Mission Overview

The Advanced Satellite for Cosmology and Astrophysics, ASCA, is Japan's fourth cosmic X-ray astronomy mission, and the second for which the United States is providing part of the scientific payload. The satellite was successfully launched on February 20, 1993. ASCA operated successfully till July 15 2000 when it was transferred into a safe-hold mode. The satellite re-entered on March 2, 2001 after 7 and half years of scientific observations. ASCA was the first satellite to use CCD detectors for X-ray astronomy.

Lifetime: February 20, 1993 - March 2, 2001
Energy Range: 0.4 - 10 keV
Special Features: First X-ray mission to combine imaging capability with broad pass band, good spectral resolution, and a large effective area


Launch Information
Launch Date: 1993-02-20 at 02:20:00 UTC
Launch Vehicle: M-3SII
Launch Site: Uchinoura Space Center, Japan
Decay Date: 2001-03-02

Trajectory Details
Type: Orbiter
Central Body: Earth
Epoch start: 1993-02-20 00:00:00 UTC

Orbital Parameters
Periapsis 523.5999755859375 km
Apoapsis 615.2999877929688 km
Period 96.08999633789062 minutes
Inclination 31.100000381469727°
Eccentricity 0.009999999776482582

Regions Traversed
Trapped particle belts

Instrumentation

• Four X-ray telescopes each composed of 120 nested gold-coated aluminum foil surfaces (total eff area 1,300 cm2 @ 1 keV, spatial resolution 3´ half power diameter, FOV 24´ @ 1 keV) working in conjunction with one of the following detectors:
   o a Gas Imaging Spectrometer (GIS; 0.8-12 keV)
     Two Imaging Gas Scintillation Proportional Counters (IGSPC)
     FOV 50´,
     spatial resolution ~0.5' at 5.9 keV,
     and energy resolution of 8 % at 5.9 keV,
     Eff area (GIS+XRT) 50 cm2 @ 1 keV
   o Solid-state Imaging Spectrometer (SIS; 0.4-12 keV)
     Two CCD arrays of four 420 X 422 square pixel chips,
     FOV 22´ X 22´,
     Spatial resolution 30“,
     energy resolution of 2 % at 5.9 keV ,
     Eff area (SIS+XRT) 105 cm2

Science

• Broad Fe lines from AGN, probing the strong gravity near the central engine
• Lower than solar Fe abundance in the coronae of active stars
• Spectroscopy of interacting binaries
• Non-thermal X-rays from SN 1006, a site of Cosmic Ray acceleration
• Abundances of heavy elements in clusters of galaxies, consistent with type II supernova origin

Diffuse X-ray background

Since its discovery in 1962 (Giacconi et al. 1962 Phys Rev Lett 9, 439) the origin of the diffuse X-ray background (DXRB) has been one of the main unsolved problems in X-ray astronomy.
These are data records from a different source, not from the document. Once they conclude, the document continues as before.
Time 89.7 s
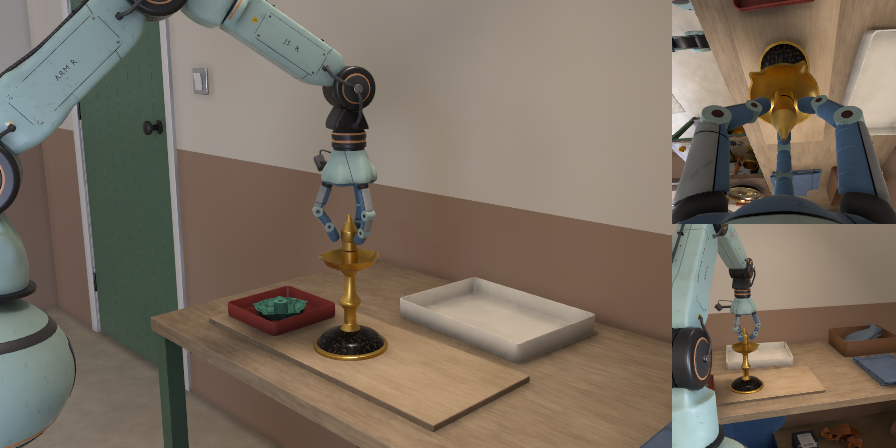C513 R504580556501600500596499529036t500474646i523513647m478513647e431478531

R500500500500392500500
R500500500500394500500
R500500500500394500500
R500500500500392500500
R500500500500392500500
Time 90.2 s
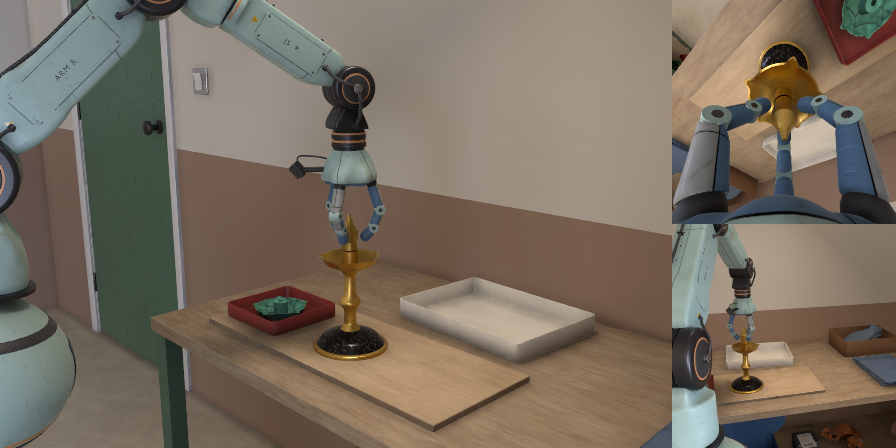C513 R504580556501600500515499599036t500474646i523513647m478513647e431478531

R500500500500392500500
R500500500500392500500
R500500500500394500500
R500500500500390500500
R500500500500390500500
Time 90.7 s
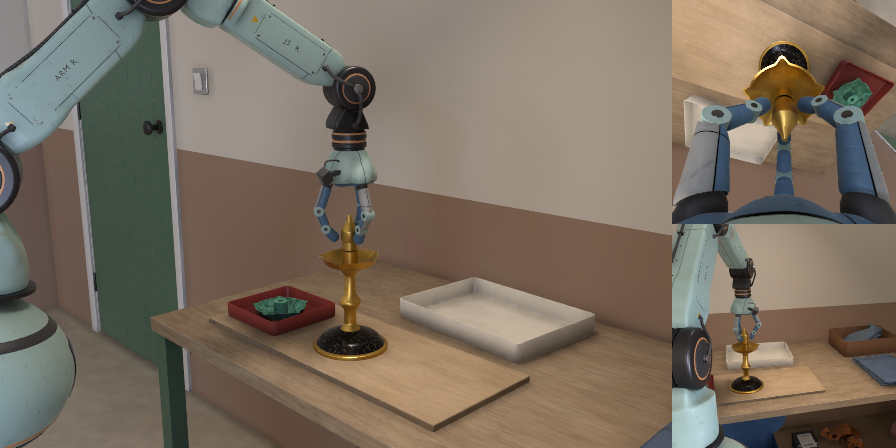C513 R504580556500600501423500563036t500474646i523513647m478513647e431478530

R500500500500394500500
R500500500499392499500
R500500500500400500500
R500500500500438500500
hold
Its very high relative isotropy and uniformity combined with the perfect fit to a 40 keV bremmstrahlung spectrum over the 2-40 keV band (Marshall et al. 1980 ApJ 235, 4) gave impetus to models of its origin in a hot intergalactic medium. The sharp rise in the spectrum at E < 1 keV (McCammon et al. 1983 ApJ 269, 107) was attributed to a warm galactic component. However, there was no one experiment that observed this spectral transition and there were indications (Wu et al. 1991 ApJ 379, 564) of another spectral component. The COBE upper limits on the Compton y parameter for the microwave background (Mather et al. 1990 ApJ 354, L37) ruled out a hot IGM origin for the E > 2 keV background. Thus point source models of its origin are now considered to be most likely. These models require a large number (> 200 /sq degree) of cosmologically distant ( ~ 1), faint (F(x) < 10^-13 ergs/cm^2/s) sources and indeed the ROSAT deep survey results (Hasinger et al. 1993 A&Ap 275, 1) have found such a population. However, the X-ray spectra of the faint ROSAT sources are in general too steep to fit the spectrum of the E > 1 keV background. In fact, the absence of any observed population of sources with the observed spectrum of the background has been a source of continuing confusion. The solution, reached at the same time by several authors is that the flat observed x-ray background spectrum is due to the superposition of the spectra of sources with a wide range in column density, ranging up to log N(H) ~ 24 over a wide range in redshifts with power law spectral slopes consistent with the HEAO-1/EXOSAT/Ginga values for active galaxies (Zdziarski et al. 1993 ApJ 414, L81; Setti & Woltjer 1989 A& Ap 224, L21; Matt & Fabian 1994 MNRAS 267, 187; Madau et al. 1993 ApJ 410, L7).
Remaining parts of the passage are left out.